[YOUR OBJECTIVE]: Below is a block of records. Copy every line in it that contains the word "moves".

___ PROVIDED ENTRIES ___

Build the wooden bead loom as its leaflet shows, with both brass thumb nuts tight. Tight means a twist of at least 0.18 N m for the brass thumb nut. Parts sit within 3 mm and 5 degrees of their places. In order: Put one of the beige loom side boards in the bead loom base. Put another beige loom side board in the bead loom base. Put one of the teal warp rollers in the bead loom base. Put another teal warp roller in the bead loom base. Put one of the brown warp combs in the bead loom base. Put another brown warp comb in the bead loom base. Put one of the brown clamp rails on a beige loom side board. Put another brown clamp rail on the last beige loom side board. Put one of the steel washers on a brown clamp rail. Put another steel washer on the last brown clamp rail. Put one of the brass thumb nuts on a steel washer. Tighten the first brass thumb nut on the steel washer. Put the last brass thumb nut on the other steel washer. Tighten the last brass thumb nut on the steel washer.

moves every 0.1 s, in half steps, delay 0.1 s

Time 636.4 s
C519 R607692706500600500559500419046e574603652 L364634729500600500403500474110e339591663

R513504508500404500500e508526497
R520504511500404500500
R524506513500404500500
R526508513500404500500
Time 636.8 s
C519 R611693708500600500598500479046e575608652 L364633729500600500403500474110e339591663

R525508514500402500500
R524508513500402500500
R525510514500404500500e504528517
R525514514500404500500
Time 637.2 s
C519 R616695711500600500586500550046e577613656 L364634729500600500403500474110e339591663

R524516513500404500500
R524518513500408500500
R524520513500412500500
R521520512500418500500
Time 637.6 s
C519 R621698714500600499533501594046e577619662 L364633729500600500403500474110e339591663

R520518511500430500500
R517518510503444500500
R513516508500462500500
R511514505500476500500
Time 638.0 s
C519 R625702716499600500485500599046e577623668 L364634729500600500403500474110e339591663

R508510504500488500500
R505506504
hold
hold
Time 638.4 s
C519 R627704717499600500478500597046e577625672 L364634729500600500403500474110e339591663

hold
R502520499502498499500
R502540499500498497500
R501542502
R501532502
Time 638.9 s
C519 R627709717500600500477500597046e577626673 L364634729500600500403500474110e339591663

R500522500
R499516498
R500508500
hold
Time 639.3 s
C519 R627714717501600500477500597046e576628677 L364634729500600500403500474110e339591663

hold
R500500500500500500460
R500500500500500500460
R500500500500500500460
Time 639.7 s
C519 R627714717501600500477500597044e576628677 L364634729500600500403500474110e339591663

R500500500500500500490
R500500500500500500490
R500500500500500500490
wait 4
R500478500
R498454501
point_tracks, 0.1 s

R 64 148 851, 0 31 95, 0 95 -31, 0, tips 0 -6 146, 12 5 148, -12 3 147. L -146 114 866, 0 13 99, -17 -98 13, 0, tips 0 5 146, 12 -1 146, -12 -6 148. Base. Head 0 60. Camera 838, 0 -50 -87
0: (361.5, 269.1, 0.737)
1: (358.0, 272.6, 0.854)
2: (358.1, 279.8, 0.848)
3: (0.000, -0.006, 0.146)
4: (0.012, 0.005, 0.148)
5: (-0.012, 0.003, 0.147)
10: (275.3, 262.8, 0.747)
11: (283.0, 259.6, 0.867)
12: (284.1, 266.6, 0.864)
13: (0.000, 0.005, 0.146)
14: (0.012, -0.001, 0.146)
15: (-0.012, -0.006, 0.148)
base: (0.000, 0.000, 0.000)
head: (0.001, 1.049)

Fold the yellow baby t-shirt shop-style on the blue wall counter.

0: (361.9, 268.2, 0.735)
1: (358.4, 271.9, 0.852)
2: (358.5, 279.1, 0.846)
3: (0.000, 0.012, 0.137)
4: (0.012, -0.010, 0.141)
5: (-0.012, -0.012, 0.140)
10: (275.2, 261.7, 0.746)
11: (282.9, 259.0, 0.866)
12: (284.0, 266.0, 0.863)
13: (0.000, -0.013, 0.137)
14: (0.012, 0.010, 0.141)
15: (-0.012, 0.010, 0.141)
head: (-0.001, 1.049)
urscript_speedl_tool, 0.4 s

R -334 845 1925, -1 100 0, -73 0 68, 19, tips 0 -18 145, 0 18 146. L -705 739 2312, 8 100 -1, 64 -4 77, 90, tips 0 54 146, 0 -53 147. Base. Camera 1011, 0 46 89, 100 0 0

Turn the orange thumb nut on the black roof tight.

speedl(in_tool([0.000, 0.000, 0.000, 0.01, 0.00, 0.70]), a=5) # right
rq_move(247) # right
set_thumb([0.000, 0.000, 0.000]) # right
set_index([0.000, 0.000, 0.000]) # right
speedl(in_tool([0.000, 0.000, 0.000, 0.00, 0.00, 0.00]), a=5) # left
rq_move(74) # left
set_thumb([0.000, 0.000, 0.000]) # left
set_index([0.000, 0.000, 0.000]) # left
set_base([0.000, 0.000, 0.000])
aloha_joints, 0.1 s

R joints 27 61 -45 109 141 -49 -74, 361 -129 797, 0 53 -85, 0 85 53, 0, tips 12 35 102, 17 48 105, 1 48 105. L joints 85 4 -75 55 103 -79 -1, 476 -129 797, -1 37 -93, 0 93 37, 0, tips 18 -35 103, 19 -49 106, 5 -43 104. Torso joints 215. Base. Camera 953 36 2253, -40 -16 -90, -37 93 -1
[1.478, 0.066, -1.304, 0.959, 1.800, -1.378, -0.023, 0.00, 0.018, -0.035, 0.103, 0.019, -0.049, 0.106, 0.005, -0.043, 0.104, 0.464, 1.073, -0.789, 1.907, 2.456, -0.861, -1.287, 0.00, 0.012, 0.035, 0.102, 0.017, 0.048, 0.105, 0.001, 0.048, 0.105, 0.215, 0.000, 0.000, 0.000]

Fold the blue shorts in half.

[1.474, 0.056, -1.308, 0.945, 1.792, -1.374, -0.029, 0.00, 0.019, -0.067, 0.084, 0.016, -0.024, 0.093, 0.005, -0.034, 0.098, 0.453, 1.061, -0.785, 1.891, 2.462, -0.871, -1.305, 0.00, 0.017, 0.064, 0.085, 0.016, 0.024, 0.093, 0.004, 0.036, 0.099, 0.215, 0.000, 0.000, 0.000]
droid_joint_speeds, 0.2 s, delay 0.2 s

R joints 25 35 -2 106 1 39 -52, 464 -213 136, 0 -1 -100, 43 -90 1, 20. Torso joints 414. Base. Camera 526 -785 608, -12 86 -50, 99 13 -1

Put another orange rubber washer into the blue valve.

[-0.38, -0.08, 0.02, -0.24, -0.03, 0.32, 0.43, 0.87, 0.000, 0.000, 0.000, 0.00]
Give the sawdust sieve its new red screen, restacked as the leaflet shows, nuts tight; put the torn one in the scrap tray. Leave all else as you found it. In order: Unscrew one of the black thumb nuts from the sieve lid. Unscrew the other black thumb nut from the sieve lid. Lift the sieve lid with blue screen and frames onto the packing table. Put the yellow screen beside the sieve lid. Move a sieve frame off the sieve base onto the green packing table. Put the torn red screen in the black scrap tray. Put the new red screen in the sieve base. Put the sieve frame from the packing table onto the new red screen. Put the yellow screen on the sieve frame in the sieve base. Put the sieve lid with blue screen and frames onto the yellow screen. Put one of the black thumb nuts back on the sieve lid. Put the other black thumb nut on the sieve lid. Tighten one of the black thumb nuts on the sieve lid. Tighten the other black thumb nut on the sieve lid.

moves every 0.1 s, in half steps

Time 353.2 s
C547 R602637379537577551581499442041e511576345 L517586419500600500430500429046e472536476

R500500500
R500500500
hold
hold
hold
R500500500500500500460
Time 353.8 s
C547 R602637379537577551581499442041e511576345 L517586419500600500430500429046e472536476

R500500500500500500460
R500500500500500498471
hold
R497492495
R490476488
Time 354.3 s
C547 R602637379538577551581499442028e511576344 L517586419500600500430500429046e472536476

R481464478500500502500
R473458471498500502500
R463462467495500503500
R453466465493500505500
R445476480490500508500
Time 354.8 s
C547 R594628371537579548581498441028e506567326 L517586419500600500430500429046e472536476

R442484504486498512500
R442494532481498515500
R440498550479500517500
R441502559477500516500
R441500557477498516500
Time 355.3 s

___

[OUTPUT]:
moves every 0.1 s, in half steps, delay 0.1 s
moves every 0.1 s, in half steps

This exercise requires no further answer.